In early 2022, roofing industry leaders across Texas formed a statewide committee to undergird the law’s efficacy, dubbed “The Don’t Fraud My Texas” initiative.

The Louisiana Department of Insurance recently issued an advisory to reinforce the mandates of legislation known as Act 389, which expands the definition of insurance fraud to stamp out storm chasers and unlicensed contractors posing as insurance professionals.

“A broker in New Jersey shared a story with me about a client who called and wanted to submit a claim for a new roof,” Delaney said. “When asked why, the woman said a contractor repairing a fence on her property told her she could submit a claim for a new roof, and he’d show her how. These are the challenges we’re up against.”

Insurers are also increasingly using technology and analytics to detect fraud, including drones and AI to assess roof damage and compare it against weather data. Some states have passed laws to curb roof fraud, such as Florida, where insurance fraud related to roofing repairs has been rampant due to frequent hurricanes.


Getting FORTIFIED

States have also begun passing laws or implementing building codes requiring homeowners to fortify their roofs to reduce damage and protect their homes.
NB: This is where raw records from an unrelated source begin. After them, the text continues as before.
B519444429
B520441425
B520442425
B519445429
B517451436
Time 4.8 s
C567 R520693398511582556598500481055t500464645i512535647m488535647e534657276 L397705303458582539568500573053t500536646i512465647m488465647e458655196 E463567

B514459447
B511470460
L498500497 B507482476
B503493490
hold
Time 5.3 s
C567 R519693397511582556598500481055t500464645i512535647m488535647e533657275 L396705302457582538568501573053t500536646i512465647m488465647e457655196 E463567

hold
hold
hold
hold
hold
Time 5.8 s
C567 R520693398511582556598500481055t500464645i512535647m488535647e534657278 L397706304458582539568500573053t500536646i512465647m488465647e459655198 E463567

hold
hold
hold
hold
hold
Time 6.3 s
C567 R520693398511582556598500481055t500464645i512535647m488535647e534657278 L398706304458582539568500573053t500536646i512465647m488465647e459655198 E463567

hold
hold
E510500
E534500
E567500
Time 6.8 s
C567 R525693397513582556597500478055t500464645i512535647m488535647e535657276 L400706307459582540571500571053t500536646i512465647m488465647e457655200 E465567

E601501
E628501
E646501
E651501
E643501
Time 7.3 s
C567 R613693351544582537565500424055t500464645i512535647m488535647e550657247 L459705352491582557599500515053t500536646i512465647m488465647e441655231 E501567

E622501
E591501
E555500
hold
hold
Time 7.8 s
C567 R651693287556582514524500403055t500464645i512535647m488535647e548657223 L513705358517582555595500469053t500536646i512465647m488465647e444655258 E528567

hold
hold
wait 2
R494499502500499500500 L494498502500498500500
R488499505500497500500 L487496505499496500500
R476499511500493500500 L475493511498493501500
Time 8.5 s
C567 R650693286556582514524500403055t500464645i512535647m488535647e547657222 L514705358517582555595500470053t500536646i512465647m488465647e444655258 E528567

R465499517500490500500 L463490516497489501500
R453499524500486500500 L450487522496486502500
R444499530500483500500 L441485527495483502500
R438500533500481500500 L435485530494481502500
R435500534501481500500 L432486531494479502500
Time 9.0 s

Alabama has been a leader in adopting the Fortified Roof Standard, developed by the Insurance Institute for Business & Home Safety. The program requires specific roofing materials and installation methods to improve durability and reduce damage from severe weather events. Homes built or retrofitted under this program are eligible for lower insurance premiums.

Other states have beefed up their building codes to a degree that their requirements have become gold standards, the Sunshine State being among the most proactive. Florida now has some of the strictest building codes in the country, requiring roofs to meet specific wind resistance standards.

 “A lot of the claims are legit, but their carriers are spending a lot of money in the courts trying to fight claims that are fraudulent, and all that gets passed down to the premiums of the clients,” Delaney added. “It's [begun] raising everyone's premiums in general.”


*Updated at 4:15 p.m. EDT on 9/12/24 to reflect comment by J&K Roofing.